STANFORD -- Cross burnings, swastika paintings, lynching, beatings and riots - each represented by a dot - compose a line that runs across Susan Olzak's chalkboard.

As the line leaps and tumbles through post-Civil War American history, ethnic relations appear less like a melting pot than a roller coaster. Olzak's job is to figure out the dynamics of the ride.

What the Stanford University sociologist has discovered will be published later this year in book form by Stanford University Press. Among her findings:

  • Immigrant groups often met with violence initially. South, eastern and central European groups all were targeted in the late 19th and early 20th century. Asian immigrants were even more victimized.
  • Immigration-prompted violence, however, was even more persistent against a non-immigrant group - native-born African Americans. More than half the 263 violent events in the high-immigration period of 1877 to 1914 were aimed at American born blacks. A similar pattern shows in the other high-immigration period Olzak has plotted: 1965-1985.
  • Regardless of their literacy rates, white immigrants were able to move up from lower-status jobs more quickly in cities with large black populations than in those without, lending credibility to the hypothesis that the presence of lower-status blacks enabled some white ethnics to move up out of segregated occupations.
  • National, regional or local economic downturns increase ethnic violence and protests against it.
  • Ethnic violence is contagious. When a group paints a swastika on a synagogue in California or smears white shoe polish on the face of an African American child in New York, the likelihood of another event immediately rises.
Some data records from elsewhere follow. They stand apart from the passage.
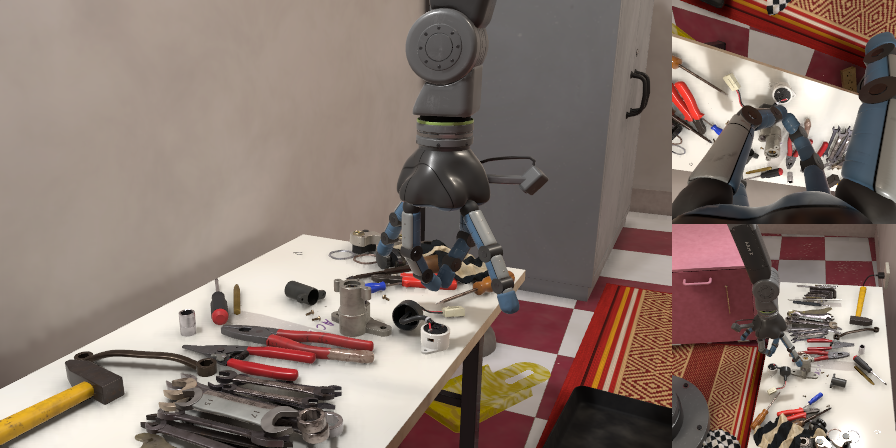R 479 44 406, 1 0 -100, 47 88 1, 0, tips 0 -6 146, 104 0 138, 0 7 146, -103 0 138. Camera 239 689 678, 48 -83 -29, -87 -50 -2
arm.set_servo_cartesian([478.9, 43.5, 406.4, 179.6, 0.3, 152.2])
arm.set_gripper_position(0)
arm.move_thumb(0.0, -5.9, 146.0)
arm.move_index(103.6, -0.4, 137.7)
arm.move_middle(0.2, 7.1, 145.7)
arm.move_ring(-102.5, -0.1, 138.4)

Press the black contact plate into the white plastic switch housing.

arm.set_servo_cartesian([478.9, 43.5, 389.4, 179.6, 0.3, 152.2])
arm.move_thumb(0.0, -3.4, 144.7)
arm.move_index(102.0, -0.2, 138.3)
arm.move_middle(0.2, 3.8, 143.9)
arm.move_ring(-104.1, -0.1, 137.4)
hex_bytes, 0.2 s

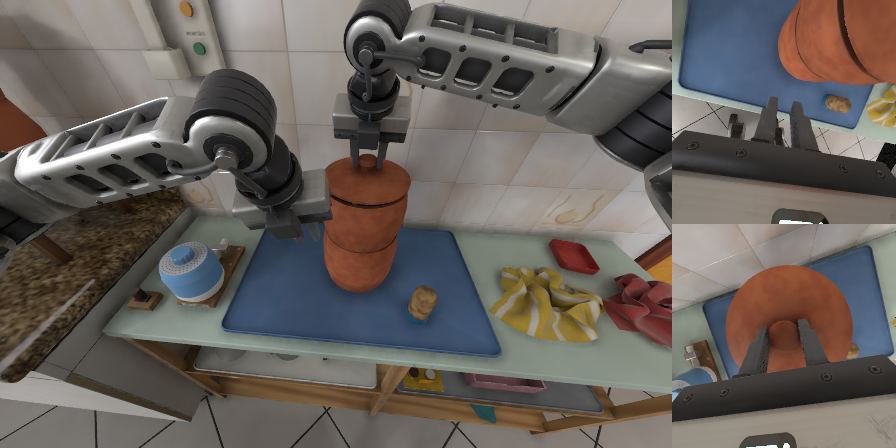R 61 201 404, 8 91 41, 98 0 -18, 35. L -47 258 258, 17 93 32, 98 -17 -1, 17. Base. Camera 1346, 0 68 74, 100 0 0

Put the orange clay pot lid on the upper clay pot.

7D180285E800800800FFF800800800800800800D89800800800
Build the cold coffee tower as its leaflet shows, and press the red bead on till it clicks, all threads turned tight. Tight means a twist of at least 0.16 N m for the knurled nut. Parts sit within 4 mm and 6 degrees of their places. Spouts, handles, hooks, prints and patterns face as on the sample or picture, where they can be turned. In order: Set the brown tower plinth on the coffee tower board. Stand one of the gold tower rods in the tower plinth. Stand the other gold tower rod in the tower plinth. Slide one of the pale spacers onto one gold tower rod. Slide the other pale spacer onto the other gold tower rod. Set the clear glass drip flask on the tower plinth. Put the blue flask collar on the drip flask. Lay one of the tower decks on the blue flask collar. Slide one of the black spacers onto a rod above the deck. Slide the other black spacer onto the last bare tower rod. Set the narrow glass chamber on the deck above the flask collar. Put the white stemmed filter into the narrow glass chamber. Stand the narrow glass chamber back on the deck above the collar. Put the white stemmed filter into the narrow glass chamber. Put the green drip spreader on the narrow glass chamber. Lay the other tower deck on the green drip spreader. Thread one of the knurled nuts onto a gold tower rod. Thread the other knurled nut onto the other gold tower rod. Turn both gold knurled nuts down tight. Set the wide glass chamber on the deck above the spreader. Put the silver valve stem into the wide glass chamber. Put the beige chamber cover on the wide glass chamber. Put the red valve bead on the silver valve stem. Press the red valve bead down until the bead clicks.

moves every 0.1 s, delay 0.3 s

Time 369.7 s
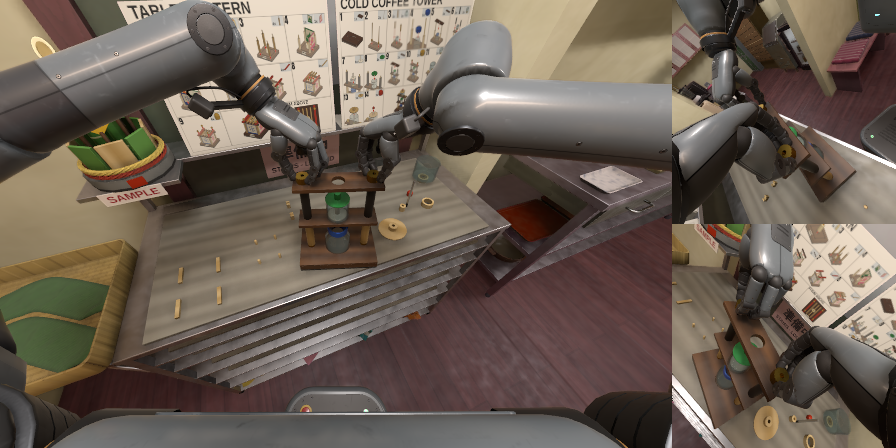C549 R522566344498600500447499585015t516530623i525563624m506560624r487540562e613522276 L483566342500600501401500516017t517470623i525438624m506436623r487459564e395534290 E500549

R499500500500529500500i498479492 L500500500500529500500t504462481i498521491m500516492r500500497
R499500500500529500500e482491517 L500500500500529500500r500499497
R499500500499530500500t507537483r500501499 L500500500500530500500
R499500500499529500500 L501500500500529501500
"It may be that these competitive pressures and tensions are raised to some threshold level, and when a spark goes off in New York City or Cedar Rapids or New Orleans, it's like flames are ignited all around the country," Olzak said.

Olzak's research is the first to systematically compare patterns of group violence and protest for various ethnic groups in the United States. Her studies of ethnically motivated collective violence exclude fights or random crime between two individuals of different ethnic groups.

Using computers and mathematical models, she systematically analyzes massive amounts of data about the past. Her goal is to isolate the impact of various factors associated with rising or declining rates of ethnic violence.

Periods with little violence or protest may either be explained by low competition among groups or high repression of some groups, she said.

"The former Soviet Union, for instance, didn't have as many episodes of ethnic unrest in the streets while the tanks were there," Olzak said.

Most ethnic violence occurs where competing groups are in close proximity. However, she also found that ethnic violence does not always occur among the groups who are most directly in competition.

"We have found lots of violence or collective action events that were anti-Asian American or anti-African American in places where very few Asian or African Americans lived. The people involved did not have their jobs threatened by these groups," she said.

"That suggests that the conflict does not spring from individual grievances but is a more complex social phenomenon."